At any rate Gerry Brazil, a Kansan by birth who ended up in Michigan, recently related a Prohibition story that he often heard his father tell. Brazil was reared in Greenbush in southeast Kansas, near the town of Brazilton, which was named after his great-grandfather who had donated some land for a town and a railroad stockyard. Here, with Brazil's permission, is the letter he sent me:

"When the Volstead Act was passed, the Federal government set up bonded warehouses to impound the existing liquor supplies. One of these was in Springfield, Mo. Next door to the warehouse was an automotive garage. As with most garages, cares were coming and going all day long. What a trained eye would have noticed was that these were not 'regular' cars, but they were the specially adapted cars favored by bootleggers. Someone had dug a tunnel from the garage to the padlocked warehouse and the bootleggers had access to a big supply to draw from.

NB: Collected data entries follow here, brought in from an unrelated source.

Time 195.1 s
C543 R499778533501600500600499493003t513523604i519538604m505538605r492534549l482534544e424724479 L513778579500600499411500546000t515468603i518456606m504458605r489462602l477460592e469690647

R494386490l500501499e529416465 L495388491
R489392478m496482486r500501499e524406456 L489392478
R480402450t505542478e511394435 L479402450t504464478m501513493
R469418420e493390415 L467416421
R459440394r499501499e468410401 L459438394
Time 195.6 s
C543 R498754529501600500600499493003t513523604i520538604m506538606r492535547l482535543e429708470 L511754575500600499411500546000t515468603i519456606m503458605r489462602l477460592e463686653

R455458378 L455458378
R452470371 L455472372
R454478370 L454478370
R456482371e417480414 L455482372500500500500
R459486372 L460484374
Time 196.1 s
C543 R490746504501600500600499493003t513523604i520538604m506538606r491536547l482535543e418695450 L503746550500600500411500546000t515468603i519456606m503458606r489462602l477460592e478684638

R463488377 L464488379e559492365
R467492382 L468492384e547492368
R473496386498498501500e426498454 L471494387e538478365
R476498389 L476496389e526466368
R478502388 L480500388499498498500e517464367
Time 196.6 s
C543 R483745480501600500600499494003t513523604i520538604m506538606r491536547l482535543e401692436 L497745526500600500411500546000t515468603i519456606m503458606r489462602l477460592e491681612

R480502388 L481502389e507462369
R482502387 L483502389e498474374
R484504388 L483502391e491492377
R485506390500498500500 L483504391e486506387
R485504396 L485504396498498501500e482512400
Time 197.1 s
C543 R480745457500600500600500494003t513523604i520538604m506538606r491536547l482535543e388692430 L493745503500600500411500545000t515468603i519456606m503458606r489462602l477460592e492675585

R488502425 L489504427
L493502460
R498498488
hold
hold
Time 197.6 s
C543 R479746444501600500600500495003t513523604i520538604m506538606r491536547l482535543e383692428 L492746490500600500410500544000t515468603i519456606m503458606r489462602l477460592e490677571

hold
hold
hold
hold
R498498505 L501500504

"The Brazils had a relative who operated a saloon in the oil field boom-town of Drumright, Okla. He had regular deliveries coming to him from the supply in Springfield. The drivers of course didn't always drive the same route, but sometimes they came through Greenbush.

"The cars generally had cutouts on the exhaust systems and the guys (usually including my dad) hanging around the general store could hear them coming for miles. Often the driver would pull into the barn behind Shay's General Store, shut the door, and come in for a bottle of cold pop. He'd sit there with the guys hanging out on the front porch and watch while the sheriff's car went by chasing him and then wait until the sheriff returned after he went as far as the county line. After the sheriff had passed on his way back to Girard, he'd drive his car out of the barn and resume his journey.

"After using this delivery system successfully for some time, somebody had a better idea. A shipment of liquor was loaded in both ends of a boxcar in Springfield and the center, where the doors were, was loaded with bales of hay. The shipment of 'hay' was consigned to my great-grandfather. When it arrived, my dad and his brothers were enlisted to unload the boxcar at night and transfer the liquor to a cistern at his grandfather's place that had been emptied to provide warehouse space.

"This arrangement gave the drivers less exposure to law enforcement, and of course law enforcement of prohibition in Crawford County always was notoriously lax. My dad said that when the warehouse in Springfield was finally opened, it was nearly bare."